Teal'c didn't allow his amusement to show on his face. "We are called to discuss what shall be done with you."

"I shall be returned to my people, then?" San y'kel glanced up and saw the truth in Teal'c's eyes. "It is well. I have been gone too long from my grandchildren. The little one will be nearly a woman grown by now."

"What's he saying?"

The old man's head swung to regard O'Neill, before turning back to Teal'c, "He talks much, yet in talking, hides his true nature."

"It is his way," Teal'c responded and the old man grinned.

O'Neill was standing at the door with both his eyebrows raised in query at their conversation, incomprehensible to him. "That reminds me, Teal'c," he asked. "What is a yagesh with no temma?"

"In what context was it used?"

"The old guy said I was like one – whatever it is."

Teal'c forced his face to impassivity in spite of the urge to smile. San y'kel had indeed chosen an apt description for O'Neill. "It does not translate."

----

As the Stargate dialled Abydos up for the second time that day, Major General George Hammond tried to ignore the twinges of foreboding he was having regarding this trip.

There was no reason for his uneasiness at all. Abydos was a known world, Kasuf was perfectly safe and the old man SG-1 had brought back with them from P9U-772 had done nothing even vaguely suspicious during his time on the base. He was, as Colonel O'Neill said forthrightly, nothing more than a crazy old guy.

Yet George Hammond was on edge. Something was wrong, he knew that as surely as he knew this command. He simply couldn't pinpoint it.

Down in the gateroom, the six travellers waited and even as the General watched, Jack turned around and looked up at the control room window. The expression on the Colonel's face clearly said that the other man felt the same apprehension, but, similarly, had nothing concrete upon which to act.

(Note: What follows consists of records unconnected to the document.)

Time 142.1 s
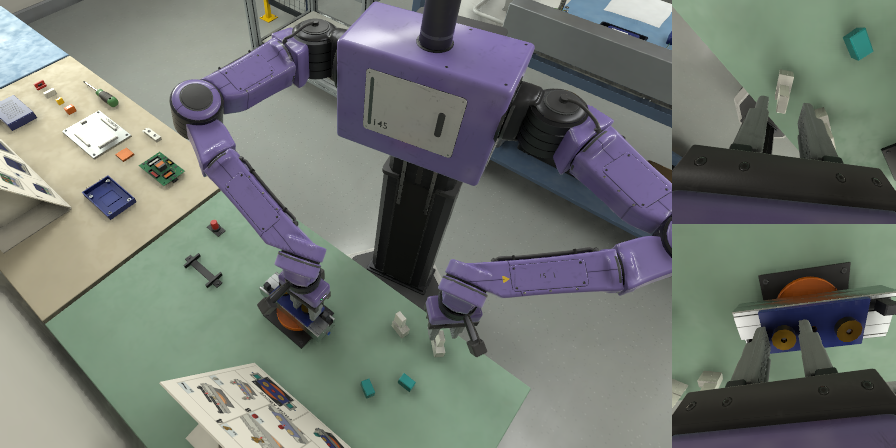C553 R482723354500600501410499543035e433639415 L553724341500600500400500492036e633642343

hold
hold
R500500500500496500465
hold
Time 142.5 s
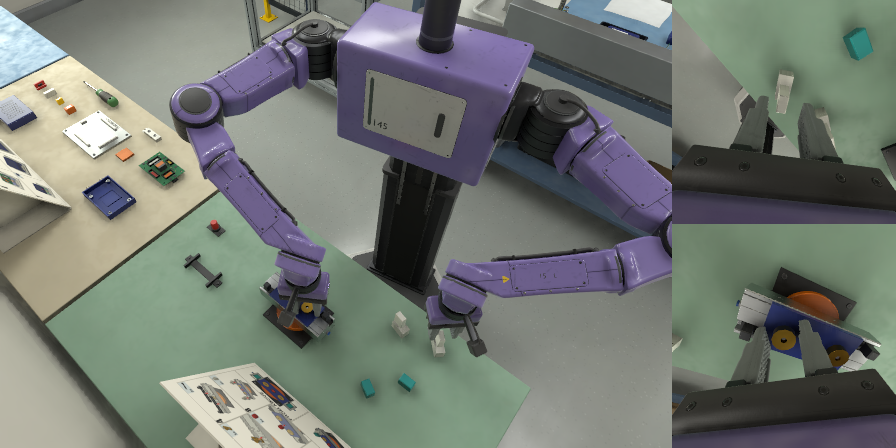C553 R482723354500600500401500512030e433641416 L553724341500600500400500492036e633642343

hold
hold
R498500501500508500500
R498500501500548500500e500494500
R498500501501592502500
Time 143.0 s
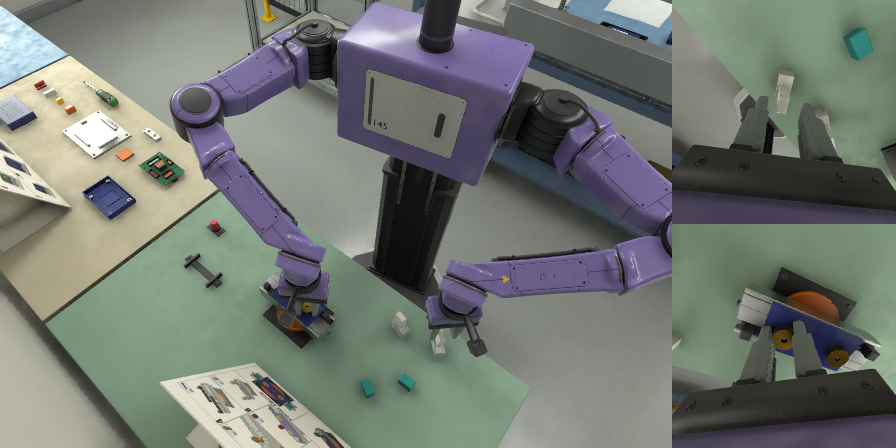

"Chevron six encoded," called the technician, his dark fingers moving smoothly across the keyboard as he pulled up the diagnostics for the Stargate.

"All normal, Sergeant?"

"Yes, sir." The affirmative eased a little of George's discomfort – but not enough to reassure him. "Chevron seven...locked."

Particles billowed out and settled to the shimmering surface of the event horizon. George leaned forward to speak into the PA system, "SG-1, you have a go for Abydos."

They had a go for Abydos, but in the gateroom, the old man had placed his hands either side of Colonel O'Neill's face and was saying something which brought an open grin to Dr. Jackson's face and caused Teal'c's eyebrow to rise and his mouth to twitch ever so slightly.

"SG-1, is there a problem?"

His voice over the system caused the Colonel to step back from the old man hastily, as if only just realising their positions. "No, sir. No problem."

Jack gestured Kasuf and the old man up the ramp to the Stargate and with a slight smile on his face, Kasuf prompted the Returned One up the ramp and through the wormhole. One by one the members of SG-1 followed them. Last of them all was the Colonel, who turned at the top of the ramp to give his CO a jaunty little salute before stepping through the event horizon to Abydos.

"Tracking to destination..." The Sergeant called. It wasn't SOP to track travellers through the wormhole to the destination, but Hammond always found it comforting to know his people had reached their destination safely. "Uh-oh..."

That kind of reaction was never good in the SGC.

"Sergeant?"

"The wormhole hasn't gone to Abydos, sir..."

Hammond watched as the wormhole disconnected from the Stargate and the last flashes of energy dissipated into nothingness.

"What?" The General looked from the computer to the idle Stargate. "Where has it gone? How did it...?"

"I don't know, sir." The technician called up a different screen and began typing commands into the system. "Sir, the last address dialled is coming up as Abydos," he glanced up at the wormhole tracker. "But that's not Abydos."

On the starmap indicating the galaxy, the double-circle indicating the final destination of the travellers who'd gone through the wormhole rested a long way from the nearby point which was known as Abydos.

"So where are they?" Hammond asked softly.